Vinod Nair, Head of Research, Geojit Financial Services said, "The domestic market started the session with a strong surge, buoyed by positive global sentiment amidst Israel-Hamas ceasefire talks and diminishing US recession fears due to recent favourable data. Concurrently, easing geopolitical risks and weak China demand have led to a decline in crude prices, benefiting the domestic economy. Meanwhile, inflationary pressure in Japan and the appreciating Yen cautioned the rally. This week’s Japan inflation data and FOMC minutes will provide insights into future interest rate trajectories and market trends."

The decline in Brent crude below $78 is a macro positive for India. At the micro level this can lead to mild rally in stocks of companies that use crude as input such as paints, adhesives and tyres.

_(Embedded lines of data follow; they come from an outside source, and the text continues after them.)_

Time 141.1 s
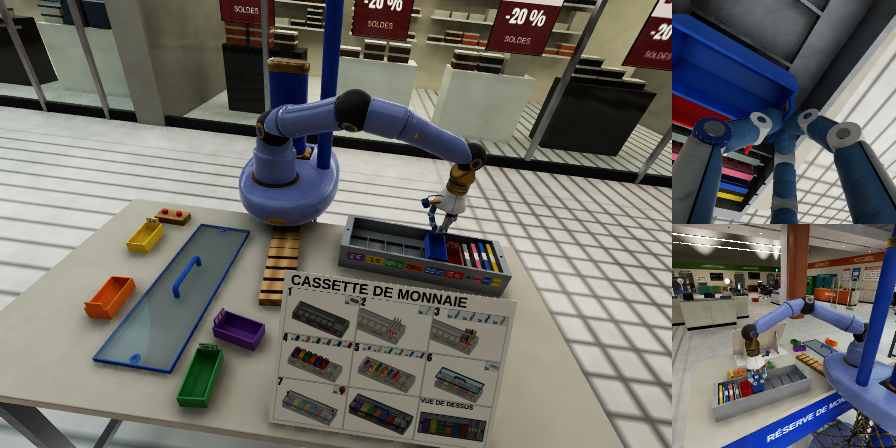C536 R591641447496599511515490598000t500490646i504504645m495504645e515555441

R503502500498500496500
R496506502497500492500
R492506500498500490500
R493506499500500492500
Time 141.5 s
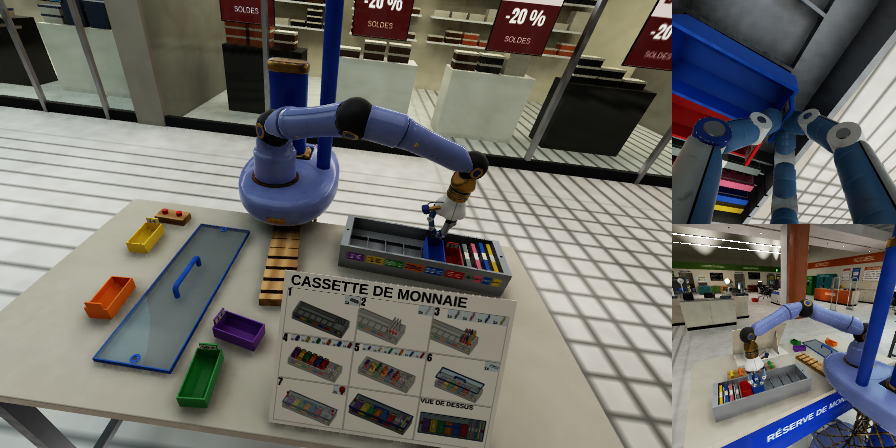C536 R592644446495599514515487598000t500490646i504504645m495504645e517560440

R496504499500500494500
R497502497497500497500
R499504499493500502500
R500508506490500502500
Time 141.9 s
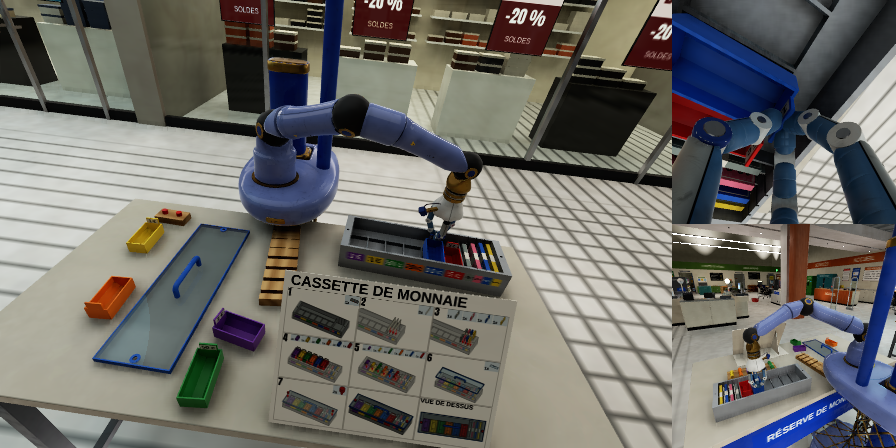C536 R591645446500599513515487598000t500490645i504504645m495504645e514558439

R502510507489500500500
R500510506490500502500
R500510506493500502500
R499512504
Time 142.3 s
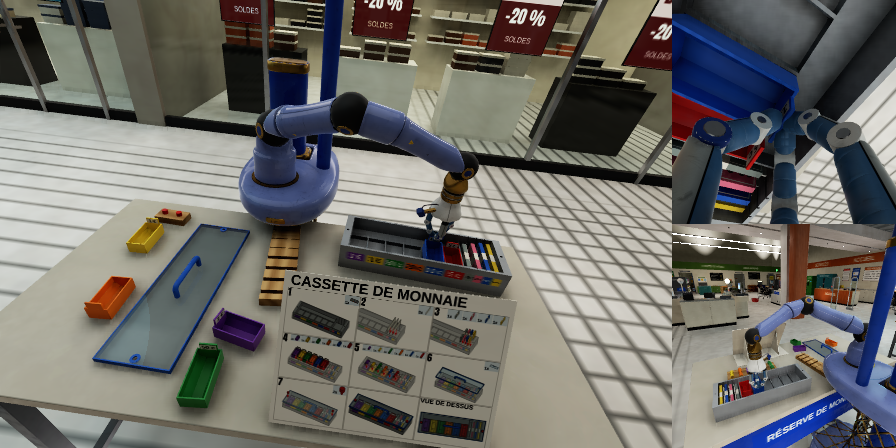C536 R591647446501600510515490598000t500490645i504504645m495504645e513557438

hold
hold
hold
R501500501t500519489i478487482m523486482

Sectorally, banking and financial services were the most upbeat with gains of over 1 per cent, followed by IT stocks while the FMCG and media indices traded with mild weakness. "Paradoxically, financials are the most attractive segment from the valuation perspective even though the struggle for deposits is keeping the sentiments negative for this segment. When the scenario changes there is a possibility of a sharp up move in financials," remarked Vijaykumar of Geojit.

Meanwhile, European stocks traded mixed with FTSE index down by 0.71 per cent, while French CAC traded with marginal gains.